6. The automated data analysis method for integrated circuit chip performance testing according to claim 1, characterized in that, The multi-dimensional test analysis report generated in step S5 includes at least the following: S51: Batch-level yield summary report: Displays the pass rate, yield trend and box plot comparison of different batches, wafers and sites; S52: Defect spectrum analysis and Pareto chart: Statistical analysis of failure test items and failure modes of failed chips, generating Pareto charts to identify the main causes of failure; S53: Parameter Distribution and Trend Chart: Displays the distribution histogram of key parameters and the trend line of changes over time / batch; S54: Interactive Visual Dashboard: Provides dashboards that support users to perform drill-down and roll-up analysis by batch, site, and time range.
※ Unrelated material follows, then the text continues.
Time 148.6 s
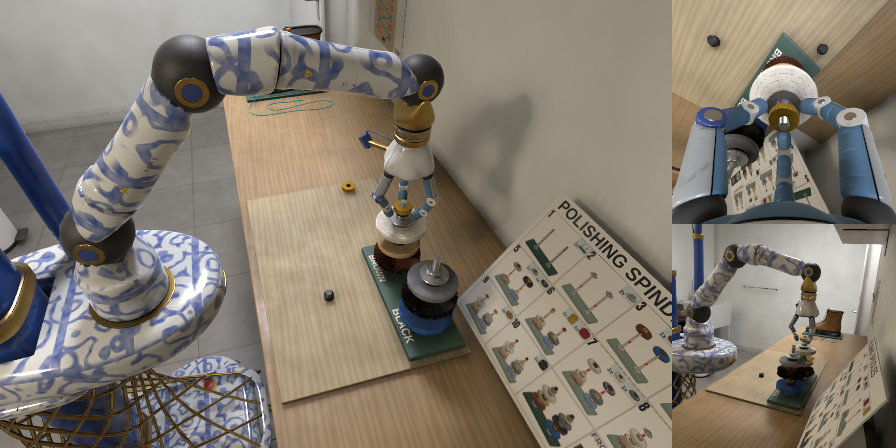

7. The automated data analysis method for integrated circuit chip performance testing according to claim 1, characterized in that, The feedback optimization in step S6 includes: S61: Test procedure optimization recommendations: For systematic failure modes, it is recommended to adjust the test conditions, limit values or test order of specific test items; S62: Test Hardware Health Warning: Based on multi-site data consistency analysis and pin performance degradation trends, it warns of probe card contamination and load board channel attenuation issues; S63: Production process parameter linkage: Associate the abnormal parameter clusters analyzed from the test data with the parameters of the front-end manufacturing equipment (such as photolithography and etching) to provide the MES system with process optimization directions.
8. An automated data analysis system for integrated circuit chip performance testing, characterized in that, An automated data analysis method for implementing the integrated circuit chip performance testing method according to any one of claims 1-7, the system comprising: The data acquisition interface module is configured to acquire raw test data streams from automated test equipment (ATE) in real time or near real time. The data preprocessing engine is configured to perform multidimensional spatiotemporal alignment and standardization cleaning on the raw test data stream, and build a test dataset in a unified format. The intelligent analysis core module includes an adaptive threshold detection unit and a composite data analysis engine, configured to perform primary anomaly detection and deep data analysis; The report generation and visualization module is configured to generate multi-dimensional, interactive test analysis reports and visualization dashboards. The closed-loop feedback control module is configured to feed back optimization parameters to the ATE or MES system based on the analysis results.
9. A computer-readable storage medium having a computer program stored thereon, characterized in that, When the program is executed by the processor, it implements an automated data analysis method for integrated circuit chip performance testing as described in any one of claims 1-7.